Pseudonitzschia algae were present naturally; they were producing domoic acid, and experiments showed that production increased during fertilisation with iron and copper.
Also, under iron-rich conditions, the Pseudonitzschia algae bloomed at a rate faster than other types.
The levels of domoic acid in iron-enriched water samples were of the same order as those known to cause poisoning in mammals in coastal waters.
Ailsa Hall, deputy director of the Sea Mammal Research Institute at St Andrews University in Scotland, said that domoic acid poisoning was already becoming a regular occurrence in some parts of the world.
"Ever since 1998 we've seen regular episodes of mass mortality and seizures in sea lions on the US west coast," she said.
The toxin accumulates in animals such as fish that are themselves immune.

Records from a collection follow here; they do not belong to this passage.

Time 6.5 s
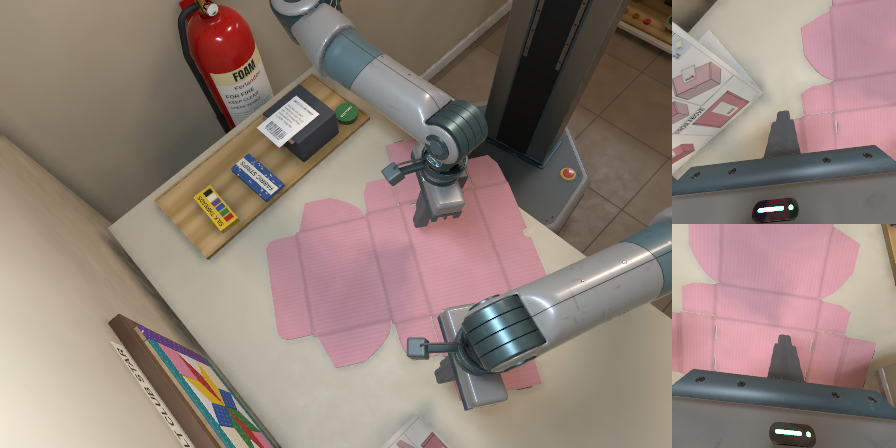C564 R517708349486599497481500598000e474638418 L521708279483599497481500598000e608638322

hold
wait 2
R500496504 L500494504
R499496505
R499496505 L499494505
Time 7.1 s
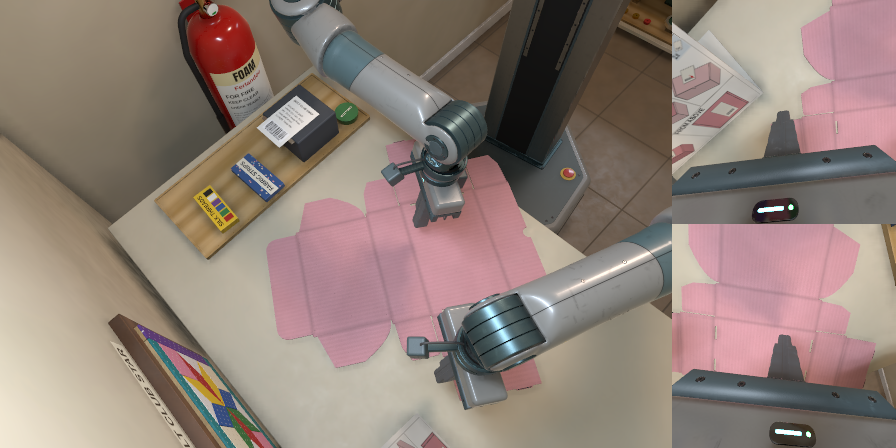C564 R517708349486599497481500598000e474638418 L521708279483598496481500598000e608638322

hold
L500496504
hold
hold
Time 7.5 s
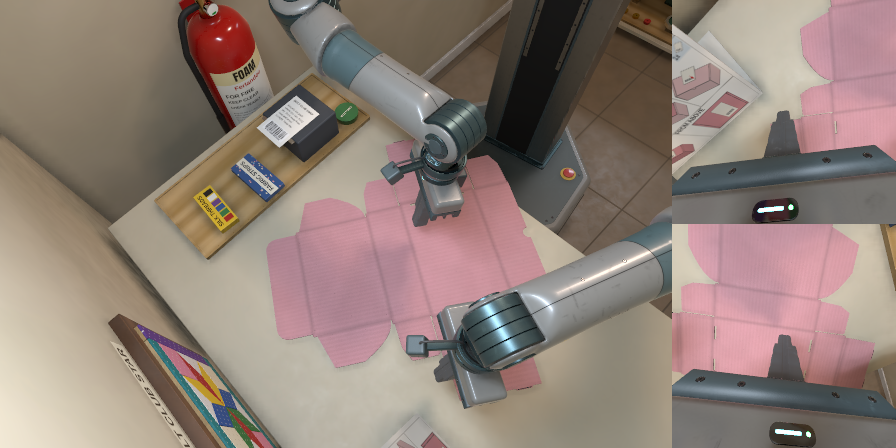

"We've seen it in seals, pelicans and harbour porpoises; it does depend on how much they eat, but if a sea lion or a pelican eats its way through a school of contaminated anchovies, then that would be enough," Dr Hall told BBC News.
Domoic acid's effect on other species was unknown, she said, but it would be reasonable to think it would also affect marine mammals such as whales.
Whether iron fertilisation ever will be deployed as a "climate fix" is unclear.
The last major investigation - last year's Lohafex expedition - found that despite depositing six tonnes of iron in the Southern Ocean, little extra CO2 was drawn from the atmosphere.
Nevertheless, one company - Climos - aims eventually to deploy the technique on a commercial basis.
A Climos spokesman agreed that further research on domoic acid production was needed.
"Moving forward, we need to understand exactly how deep-ocean phytoplankton respond to iron, be it naturally or artificially supplied; whether and in what situations domoic acid is produced, and how the ecosystem is or is not already adapted to this," he said.
For William Cochlan's team, the potential impact on sea life is something that regulators and scientists must take into account when deciding whether to allow further studies or deployment.
"We saw some literature going around with claims like 'there is no indication of toxicity to sea life' - well, if you don't measure it, of course there's no indication, and we have to keep that kind of legalese out of science," he said.
"If the end goal is to use it to fight climate warming, then we have to understand the consequences for marine life."